A blueprint for Iran
Simple but Not Easy
The military buildup in the Middle East is the biggest since the Iraq War. “Only President Trump knows what he’s going to do,” says his spokesman. Americans may disagree about what they want him to do, but they should all agree that “only” he does not get to decide. The Constitution and the War Powers Act are clear: Congress must authorize the use of force.
Next week, the House of Representatives will vote on a bipartisan war powers resolution. It requires the president to come to Congress to make the case for using military force against Iran. I support this resolution on its legal merits. I also support it for its strategic value.
The American posture towards Iran has long vacillated. Since before the Islamic Revolution, each president has taken a different tact. Doves and hawks have alternated, using different carrots and sticks. Congress must put ballast into the ship of state. As it has with
Taiwan (Taiwan Relations Act),
Ireland (support for the Good Friday Agreement), and
NATO (funding the alliance’s defense),
Congress should set a stable, bipartisan course for Iran policy. Presidents can steer that course with adjustments to the wind and currents of the day. A debate on this president’s coercive diplomacy with Iran would be an opportunity to set that course. The timing is ideal: the Islamic Republic is weak and the Ayatollah is dying. Moderates in the coming succession struggle will have a stronger hand if they can point to a bipartisan blueprint in Washington for better relations.
That blueprint starts with American and allied air supremacy in the Middle East. The Islamic Republic’s aims to rain down terror with its own ballistic or nuclear weapons are non-starters. Its funding for proxies to fire their own rockets is similarly unacceptable. The United States will maintain the means to conduct aerial strikes to prevent those ballistic, nuclear, or rocket attacks. It should also continue to support Iron Dome for Israel. Eventually, it may extend Iron Dome to regional air defense. Tactics and techniques will vary. But the imperative of air supremacy is constant.
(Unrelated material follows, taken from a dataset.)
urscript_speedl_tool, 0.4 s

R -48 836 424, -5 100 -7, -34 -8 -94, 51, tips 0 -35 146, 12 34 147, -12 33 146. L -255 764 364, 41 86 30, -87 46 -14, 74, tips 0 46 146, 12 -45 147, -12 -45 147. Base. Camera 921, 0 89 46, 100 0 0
If the strategic ‘stick’ is air supremacy, the carrot is mutual non-interference. It should be bipartisan congressional policy that the United States considers interference a tit-for-tat enterprise. Iranian leaders need not fear overt or covert reprisals, kinetic or non-kinetic, if they do not interfere with others. Supporting jihadists in Syria, attacking Americans in Iraq, attempting the annihilation of Israel – this is Iranian interference. If it stops, the reprisals stop. Mutual non-interference is the goal, not regime change; although the United States will always support the right of all people to speak, assemble and vote freely.
This blueprint of American air supremacy and mutual non-interference could get bipartisan support in Congress. It could stabilize and rationalize the U.S. posture towards Iran. And perhaps it could signal to the moderate faction in Tehran that, once the Ayatollah dies, there’s a viable path to a better economy for Iranians.



These ideas asume that Iran has any intention of abiding by ANY agreement. They have proven skilled and unreliable negotiators. They will/have promised many things in the past to remove sanctions, then systematically reduced compliance by multiple means. The JCPOA failed because they were not complying with it. Back Door deals with counties to supply they with Nuclear technology and materials, limiting IAEA access to critical sites that would expose the non-compliance. All the while stating that their Nuclear Enrichment Program was for "peaceful purposes only". EVERYONE knew that statement was demonstrably false. They enriched Uranium far beyond what was need to power civilian power generation plants and built "Bunkers" that didn't have IAEA Access to hide it. JCPOA proponents said that the agreement provide some degree of regulation of Iran's nuclear ambitions. The first Trump Administration said that nothing short of total compliance with the agreement would keep it viable. As the Iranian Government had no intention of coming to full compliance, the treaty was abrogated by the U.S.; some of those the EU et. al remained in the agreement, though it was unenforceable.
I don't believe that the Iranian Government will honor ANY agreements with the "Great Satan" or "Little Satan", as the destruction of the U.S. and Israel are discussed as religious imperative by the Mullahs who run Iran. As Golda Mier once stated "“You cannot negotiate peace with someone who has come to kill you.”. True then, true now. As a Veteran I truely wish that this was not left to us to deal with these homicidal maniacs, but here we are...again.
Wow!
You truly are naïve and apparently a conservative disguised as a Democrat.
If you vote in favor of this resolution to use military force against Iran on the basis of anything that comes from Trump I will commit to seeing you lose the 2026 election and be sent home in shame as a Trump-Collaborator.